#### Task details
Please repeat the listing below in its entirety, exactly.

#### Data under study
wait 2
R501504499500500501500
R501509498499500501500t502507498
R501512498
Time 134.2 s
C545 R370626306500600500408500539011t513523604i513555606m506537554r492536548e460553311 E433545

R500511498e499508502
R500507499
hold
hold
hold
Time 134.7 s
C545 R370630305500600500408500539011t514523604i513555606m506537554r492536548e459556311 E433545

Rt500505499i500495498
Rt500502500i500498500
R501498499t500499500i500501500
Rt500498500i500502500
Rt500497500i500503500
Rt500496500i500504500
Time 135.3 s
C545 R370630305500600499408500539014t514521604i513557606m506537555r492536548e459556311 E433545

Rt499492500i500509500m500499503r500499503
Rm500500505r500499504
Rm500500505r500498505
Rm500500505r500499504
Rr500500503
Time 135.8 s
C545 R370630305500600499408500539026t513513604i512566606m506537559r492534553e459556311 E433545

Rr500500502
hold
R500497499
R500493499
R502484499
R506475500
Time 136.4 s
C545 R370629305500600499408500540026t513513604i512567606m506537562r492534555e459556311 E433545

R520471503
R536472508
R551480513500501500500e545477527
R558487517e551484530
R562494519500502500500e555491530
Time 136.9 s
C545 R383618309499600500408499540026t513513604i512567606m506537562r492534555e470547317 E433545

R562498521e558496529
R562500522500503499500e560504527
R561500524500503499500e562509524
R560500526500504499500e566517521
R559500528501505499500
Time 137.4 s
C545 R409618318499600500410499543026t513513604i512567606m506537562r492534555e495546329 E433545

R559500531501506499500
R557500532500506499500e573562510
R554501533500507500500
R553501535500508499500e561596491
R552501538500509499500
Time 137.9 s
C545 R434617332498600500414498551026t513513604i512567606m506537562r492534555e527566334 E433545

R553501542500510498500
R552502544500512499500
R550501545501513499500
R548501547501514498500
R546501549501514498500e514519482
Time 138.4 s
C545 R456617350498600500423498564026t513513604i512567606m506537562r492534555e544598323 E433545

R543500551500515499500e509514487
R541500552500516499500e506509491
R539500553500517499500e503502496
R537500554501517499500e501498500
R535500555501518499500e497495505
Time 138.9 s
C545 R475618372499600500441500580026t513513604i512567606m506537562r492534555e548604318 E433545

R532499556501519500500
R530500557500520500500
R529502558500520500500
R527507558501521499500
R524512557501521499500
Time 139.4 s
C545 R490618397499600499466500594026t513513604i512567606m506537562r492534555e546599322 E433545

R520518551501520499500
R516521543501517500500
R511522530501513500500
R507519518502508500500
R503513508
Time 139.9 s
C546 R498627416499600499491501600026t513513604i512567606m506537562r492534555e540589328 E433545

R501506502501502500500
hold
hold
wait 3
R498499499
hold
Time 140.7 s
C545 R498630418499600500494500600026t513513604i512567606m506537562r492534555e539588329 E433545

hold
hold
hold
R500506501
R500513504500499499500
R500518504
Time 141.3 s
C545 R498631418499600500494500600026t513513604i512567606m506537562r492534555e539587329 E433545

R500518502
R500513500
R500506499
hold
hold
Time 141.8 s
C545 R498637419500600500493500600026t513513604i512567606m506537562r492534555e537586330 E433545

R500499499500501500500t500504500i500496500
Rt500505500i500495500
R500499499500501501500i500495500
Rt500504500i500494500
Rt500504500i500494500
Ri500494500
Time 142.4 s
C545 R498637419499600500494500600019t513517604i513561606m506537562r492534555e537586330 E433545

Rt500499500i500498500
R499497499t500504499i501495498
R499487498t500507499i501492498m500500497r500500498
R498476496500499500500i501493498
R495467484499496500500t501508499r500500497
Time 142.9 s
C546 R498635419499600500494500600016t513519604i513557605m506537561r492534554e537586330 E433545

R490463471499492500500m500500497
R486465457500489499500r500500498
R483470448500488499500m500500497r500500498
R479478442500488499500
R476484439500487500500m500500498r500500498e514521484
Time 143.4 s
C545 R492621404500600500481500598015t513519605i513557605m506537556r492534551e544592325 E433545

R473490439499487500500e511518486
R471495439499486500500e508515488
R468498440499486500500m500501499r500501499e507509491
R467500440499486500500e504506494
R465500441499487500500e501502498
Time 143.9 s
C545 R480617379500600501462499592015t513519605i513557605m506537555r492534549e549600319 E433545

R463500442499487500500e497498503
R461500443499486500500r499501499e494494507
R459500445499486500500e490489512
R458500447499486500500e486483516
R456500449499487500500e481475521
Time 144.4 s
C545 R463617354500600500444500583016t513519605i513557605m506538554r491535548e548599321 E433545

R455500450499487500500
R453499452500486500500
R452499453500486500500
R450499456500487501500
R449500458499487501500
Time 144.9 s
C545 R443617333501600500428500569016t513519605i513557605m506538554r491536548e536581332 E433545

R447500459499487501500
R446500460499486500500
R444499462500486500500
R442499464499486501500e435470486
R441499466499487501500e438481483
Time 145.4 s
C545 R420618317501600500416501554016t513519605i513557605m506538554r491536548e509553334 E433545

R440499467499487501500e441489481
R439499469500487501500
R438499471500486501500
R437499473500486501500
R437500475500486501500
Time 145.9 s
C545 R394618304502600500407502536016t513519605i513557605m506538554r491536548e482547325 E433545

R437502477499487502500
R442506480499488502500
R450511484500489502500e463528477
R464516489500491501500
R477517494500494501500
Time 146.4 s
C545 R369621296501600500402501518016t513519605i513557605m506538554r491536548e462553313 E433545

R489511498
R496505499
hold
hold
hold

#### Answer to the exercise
wait 2
R501504499500500501500
R501509498499500501500t502507498
R501512498
Time 134.2 s
C545 R370626306500600500408500539011t513523604i513555606m506537554r492536548e460553311 E433545

R500511498e499508502
R500507499
hold
hold
hold
Time 134.7 s
C545 R370630305500600500408500539011t514523604i513555606m506537554r492536548e459556311 E433545

Rt500505499i500495498
Rt500502500i500498500
R501498499t500499500i500501500
Rt500498500i500502500
Rt500497500i500503500
Rt500496500i500504500
Time 135.3 s
C545 R370630305500600499408500539014t514521604i513557606m506537555r492536548e459556311 E433545

Rt499492500i500509500m500499503r500499503
Rm500500505r500499504
Rm500500505r500498505
Rm500500505r500499504
Rr500500503
Time 135.8 s
C545 R370630305500600499408500539026t513513604i512566606m506537559r492534553e459556311 E433545

Rr500500502
hold
R500497499
R500493499
R502484499
R506475500
Time 136.4 s
C545 R370629305500600499408500540026t513513604i512567606m506537562r492534555e459556311 E433545

R520471503
R536472508
R551480513500501500500e545477527
R558487517e551484530
R562494519500502500500e555491530
Time 136.9 s
C545 R383618309499600500408499540026t513513604i512567606m506537562r492534555e470547317 E433545

R562498521e558496529
R562500522500503499500e560504527
R561500524500503499500e562509524
R560500526500504499500e566517521
R559500528501505499500
Time 137.4 s
C545 R409618318499600500410499543026t513513604i512567606m506537562r492534555e495546329 E433545

R559500531501506499500
R557500532500506499500e573562510
R554501533500507500500
R553501535500508499500e561596491
R552501538500509499500
Time 137.9 s
C545 R434617332498600500414498551026t513513604i512567606m506537562r492534555e527566334 E433545

R553501542500510498500
R552502544500512499500
R550501545501513499500
R548501547501514498500
R546501549501514498500e514519482
Time 138.4 s
C545 R456617350498600500423498564026t513513604i512567606m506537562r492534555e544598323 E433545

R543500551500515499500e509514487
R541500552500516499500e506509491
R539500553500517499500e503502496
R537500554501517499500e501498500
R535500555501518499500e497495505
Time 138.9 s
C545 R475618372499600500441500580026t513513604i512567606m506537562r492534555e548604318 E433545

R532499556501519500500
R530500557500520500500
R529502558500520500500
R527507558501521499500
R524512557501521499500
Time 139.4 s
C545 R490618397499600499466500594026t513513604i512567606m506537562r492534555e546599322 E433545

R520518551501520499500
R516521543501517500500
R511522530501513500500
R507519518502508500500
R503513508
Time 139.9 s
C546 R498627416499600499491501600026t513513604i512567606m506537562r492534555e540589328 E433545

R501506502501502500500
hold
hold
wait 3
R498499499
hold
Time 140.7 s
C545 R498630418499600500494500600026t513513604i512567606m506537562r492534555e539588329 E433545

hold
hold
hold
R500506501
R500513504500499499500
R500518504
Time 141.3 s
C545 R498631418499600500494500600026t513513604i512567606m506537562r492534555e539587329 E433545

R500518502
R500513500
R500506499
hold
hold
Time 141.8 s
C545 R498637419500600500493500600026t513513604i512567606m506537562r492534555e537586330 E433545

R500499499500501500500t500504500i500496500
Rt500505500i500495500
R500499499500501501500i500495500
Rt500504500i500494500
Rt500504500i500494500
Ri500494500
Time 142.4 s
C545 R498637419499600500494500600019t513517604i513561606m506537562r492534555e537586330 E433545

Rt500499500i500498500
R499497499t500504499i501495498
R499487498t500507499i501492498m500500497r500500498
R498476496500499500500i501493498
R495467484499496500500t501508499r500500497
Time 142.9 s
C546 R498635419499600500494500600016t513519604i513557605m506537561r492534554e537586330 E433545

R490463471499492500500m500500497
R486465457500489499500r500500498
R483470448500488499500m500500497r500500498
R479478442500488499500
R476484439500487500500m500500498r500500498e514521484
Time 143.4 s
C545 R492621404500600500481500598015t513519605i513557605m506537556r492534551e544592325 E433545

R473490439499487500500e511518486
R471495439499486500500e508515488
R468498440499486500500m500501499r500501499e507509491
R467500440499486500500e504506494
R465500441499487500500e501502498
Time 143.9 s
C545 R480617379500600501462499592015t513519605i513557605m506537555r492534549e549600319 E433545

R463500442499487500500e497498503
R461500443499486500500r499501499e494494507
R459500445499486500500e490489512
R458500447499486500500e486483516
R456500449499487500500e481475521
Time 144.4 s
C545 R463617354500600500444500583016t513519605i513557605m506538554r491535548e548599321 E433545

R455500450499487500500
R453499452500486500500
R452499453500486500500
R450499456500487501500
R449500458499487501500
Time 144.9 s
C545 R443617333501600500428500569016t513519605i513557605m506538554r491536548e536581332 E433545

R447500459499487501500
R446500460499486500500
R444499462500486500500
R442499464499486501500e435470486
R441499466499487501500e438481483
Time 145.4 s
C545 R420618317501600500416501554016t513519605i513557605m506538554r491536548e509553334 E433545

R440499467499487501500e441489481
R439499469500487501500
R438499471500486501500
R437499473500486501500
R437500475500486501500
Time 145.9 s
C545 R394618304502600500407502536016t513519605i513557605m506538554r491536548e482547325 E433545

R437502477499487502500
R442506480499488502500
R450511484500489502500e463528477
R464516489500491501500
R477517494500494501500
Time 146.4 s
C545 R369621296501600500402501518016t513519605i513557605m506538554r491536548e462553313 E433545

R489511498
R496505499
hold
hold
hold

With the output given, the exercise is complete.